Quand on a deux voyelles consécutives i+a/e/i/o/u ne formant pas une diphtongue (et telles qu'elles ne rentrent pas dans les catégories énoncées dans la prononciation des voyelles), Pascal MARCHETTI prend aussi le parti de mettre des trémas sur le i : vïaghjà [voyager] [biadj'a], vïaghju [voyage] [bi'adju], tïanu [ragout][ti'ãnu] ... Sur le site web, il ne figurera pas toujours (on écrira généralement viaghjà, viaghju, tianu, ...) et donc seule la phonétique permet de savoir s'il y a diphtongue ou pas. La phonétique est disponible dans les lexiques et parfois dans les phrases (si le mot s'y trouve !).

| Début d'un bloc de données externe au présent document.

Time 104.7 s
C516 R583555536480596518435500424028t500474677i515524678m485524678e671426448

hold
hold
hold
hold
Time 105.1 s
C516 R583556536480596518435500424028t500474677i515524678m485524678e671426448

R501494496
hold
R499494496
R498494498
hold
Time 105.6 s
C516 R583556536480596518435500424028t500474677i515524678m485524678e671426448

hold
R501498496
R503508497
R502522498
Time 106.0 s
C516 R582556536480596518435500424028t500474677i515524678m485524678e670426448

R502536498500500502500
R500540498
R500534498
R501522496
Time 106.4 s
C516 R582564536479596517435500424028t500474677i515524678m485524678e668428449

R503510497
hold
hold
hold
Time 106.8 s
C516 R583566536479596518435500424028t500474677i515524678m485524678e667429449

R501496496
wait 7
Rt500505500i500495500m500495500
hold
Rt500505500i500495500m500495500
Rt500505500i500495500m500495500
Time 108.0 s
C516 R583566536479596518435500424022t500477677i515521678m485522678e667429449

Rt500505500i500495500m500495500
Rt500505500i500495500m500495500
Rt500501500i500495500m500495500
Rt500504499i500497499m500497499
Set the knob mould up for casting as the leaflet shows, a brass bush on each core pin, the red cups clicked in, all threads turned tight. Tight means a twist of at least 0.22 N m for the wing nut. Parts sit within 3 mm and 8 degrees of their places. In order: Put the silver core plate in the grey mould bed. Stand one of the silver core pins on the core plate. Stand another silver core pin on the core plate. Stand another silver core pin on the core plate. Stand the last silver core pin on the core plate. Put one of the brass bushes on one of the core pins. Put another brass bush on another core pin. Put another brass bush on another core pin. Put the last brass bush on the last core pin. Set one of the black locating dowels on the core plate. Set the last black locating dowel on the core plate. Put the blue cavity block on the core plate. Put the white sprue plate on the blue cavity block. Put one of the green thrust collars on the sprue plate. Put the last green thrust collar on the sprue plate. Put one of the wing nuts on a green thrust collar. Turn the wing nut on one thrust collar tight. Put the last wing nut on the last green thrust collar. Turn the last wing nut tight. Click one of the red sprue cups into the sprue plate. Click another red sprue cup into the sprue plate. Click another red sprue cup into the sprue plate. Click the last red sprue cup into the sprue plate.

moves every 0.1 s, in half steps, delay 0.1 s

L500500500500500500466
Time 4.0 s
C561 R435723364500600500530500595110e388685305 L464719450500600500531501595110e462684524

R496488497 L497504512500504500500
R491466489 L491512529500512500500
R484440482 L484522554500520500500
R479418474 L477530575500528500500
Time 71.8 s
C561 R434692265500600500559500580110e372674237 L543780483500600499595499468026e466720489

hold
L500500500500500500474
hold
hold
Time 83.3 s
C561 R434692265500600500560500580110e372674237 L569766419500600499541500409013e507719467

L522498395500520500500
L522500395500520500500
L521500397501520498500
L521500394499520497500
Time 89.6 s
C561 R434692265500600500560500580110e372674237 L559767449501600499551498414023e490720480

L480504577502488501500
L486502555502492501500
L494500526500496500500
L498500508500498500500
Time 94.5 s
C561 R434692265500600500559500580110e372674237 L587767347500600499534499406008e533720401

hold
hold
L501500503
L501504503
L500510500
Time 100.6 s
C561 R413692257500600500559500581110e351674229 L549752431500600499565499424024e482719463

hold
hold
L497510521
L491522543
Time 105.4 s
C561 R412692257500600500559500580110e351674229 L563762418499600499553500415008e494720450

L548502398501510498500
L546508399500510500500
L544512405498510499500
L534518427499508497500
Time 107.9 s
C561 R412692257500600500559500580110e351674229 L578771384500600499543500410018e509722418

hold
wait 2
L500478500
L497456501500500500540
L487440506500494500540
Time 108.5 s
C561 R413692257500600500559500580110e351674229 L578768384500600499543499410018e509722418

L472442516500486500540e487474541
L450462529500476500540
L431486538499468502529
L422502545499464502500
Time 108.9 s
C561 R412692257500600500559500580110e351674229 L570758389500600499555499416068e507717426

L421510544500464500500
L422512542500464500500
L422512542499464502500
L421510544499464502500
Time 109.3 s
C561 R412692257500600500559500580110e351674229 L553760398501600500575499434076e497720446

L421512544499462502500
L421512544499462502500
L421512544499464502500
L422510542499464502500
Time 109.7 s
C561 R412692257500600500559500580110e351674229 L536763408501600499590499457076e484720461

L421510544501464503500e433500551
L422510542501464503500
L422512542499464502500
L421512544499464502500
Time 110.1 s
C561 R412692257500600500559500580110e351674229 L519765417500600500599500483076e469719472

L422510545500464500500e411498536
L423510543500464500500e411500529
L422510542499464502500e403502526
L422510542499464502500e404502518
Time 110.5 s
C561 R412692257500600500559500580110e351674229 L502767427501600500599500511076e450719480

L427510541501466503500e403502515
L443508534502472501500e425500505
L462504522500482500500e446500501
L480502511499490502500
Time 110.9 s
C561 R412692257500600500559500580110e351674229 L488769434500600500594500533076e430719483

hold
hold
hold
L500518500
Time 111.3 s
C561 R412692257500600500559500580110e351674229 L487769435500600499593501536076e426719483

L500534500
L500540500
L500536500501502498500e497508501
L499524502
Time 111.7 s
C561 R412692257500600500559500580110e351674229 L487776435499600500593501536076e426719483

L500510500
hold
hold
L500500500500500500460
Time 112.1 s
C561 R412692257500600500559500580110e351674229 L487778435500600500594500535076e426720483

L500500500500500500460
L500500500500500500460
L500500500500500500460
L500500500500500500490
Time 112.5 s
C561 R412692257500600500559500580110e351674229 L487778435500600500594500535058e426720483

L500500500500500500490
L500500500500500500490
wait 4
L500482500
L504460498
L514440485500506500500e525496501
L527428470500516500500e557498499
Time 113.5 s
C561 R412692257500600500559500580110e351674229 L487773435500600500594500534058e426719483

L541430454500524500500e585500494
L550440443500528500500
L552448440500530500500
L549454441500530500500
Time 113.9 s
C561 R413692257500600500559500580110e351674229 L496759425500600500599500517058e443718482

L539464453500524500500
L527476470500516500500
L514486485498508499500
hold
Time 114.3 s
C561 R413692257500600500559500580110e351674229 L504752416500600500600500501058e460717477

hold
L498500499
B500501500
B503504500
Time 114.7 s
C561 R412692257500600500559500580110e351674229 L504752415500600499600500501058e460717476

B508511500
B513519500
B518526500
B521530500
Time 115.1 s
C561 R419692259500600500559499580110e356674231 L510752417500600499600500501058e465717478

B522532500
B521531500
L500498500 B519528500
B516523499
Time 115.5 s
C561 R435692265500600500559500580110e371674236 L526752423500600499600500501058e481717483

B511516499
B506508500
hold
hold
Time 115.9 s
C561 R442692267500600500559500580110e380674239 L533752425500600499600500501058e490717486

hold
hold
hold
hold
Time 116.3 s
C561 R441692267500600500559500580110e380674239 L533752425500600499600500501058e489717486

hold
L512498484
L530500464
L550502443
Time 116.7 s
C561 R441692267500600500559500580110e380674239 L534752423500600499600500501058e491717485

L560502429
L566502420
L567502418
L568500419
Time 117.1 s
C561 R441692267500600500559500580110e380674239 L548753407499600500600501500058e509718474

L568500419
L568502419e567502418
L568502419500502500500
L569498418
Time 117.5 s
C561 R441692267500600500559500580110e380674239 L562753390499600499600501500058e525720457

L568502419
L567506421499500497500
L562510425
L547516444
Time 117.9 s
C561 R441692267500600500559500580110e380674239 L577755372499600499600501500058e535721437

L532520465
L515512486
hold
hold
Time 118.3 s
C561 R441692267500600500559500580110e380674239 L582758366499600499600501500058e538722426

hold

Quand l'accent est sur la syllabe précédent l'antépénultième, il s'agit la plupart du temps de mots composés, et il n'apparaît pas : andemucine [allons-nous en] [and'ɛmuʤinɛ]. Sur ce site on le mettra : andèmucine.

Un petit truc : les mots se terminant par -ulu, -ule, -ile, etc ... sont souvent accentués sur la syllabe précédente : furmìcula, fàciule, diffìciule, perìculu, fìsciulu, estendìbile, esplurèvule, gròmbulu, ùtile, ghjuvèvule, numìgnulu, intìngulu, ... C'est aussi souvent le cas des mots en -isme en français qui deviennent soit en -ismu soit en -ìsimu en corse : sucialìsimu (ou sucialismu), bunapartìsimu (ou bunapartismu), ... Et également des mots se terminant par -icu ou -ica : funètica, fràcicu, fantàsticu, fìsica, ...


Aperture des voyelles e et o - L'apertura di e vucali e è o

Ce problème ne concerne que les voyelles e et o qui peuvent être soit ouverte soit fermée (cf. La prononciation des voyelles). Il ne peut être résolu totalement que par l'utilisation de la phonétique (cf. La phonétique).
Il est crucial dans la mesure où il permet de différencier deux homonymes :
exemples :

ora ombre ['ɔra] ora heure ['ora]
corsu cours [k'ɔrsu] corsu corse [k'orsu]
botte les bottes [b'ottɛ] botte le tonneau [b'ɔttɛ]
mele pommes [m'ɛlɛ] mele miel [m'elɛ]
candela * bougie [kand'ɛla] candella goutte [kand'ella]

Voir O ouvert ou fermé ? et E ouvert ou fermé ? .
Voir aussi Les lexiques.

* : il y a ici une autre différence, la longueur du double l qui doit être plus marquée que celle du l seul.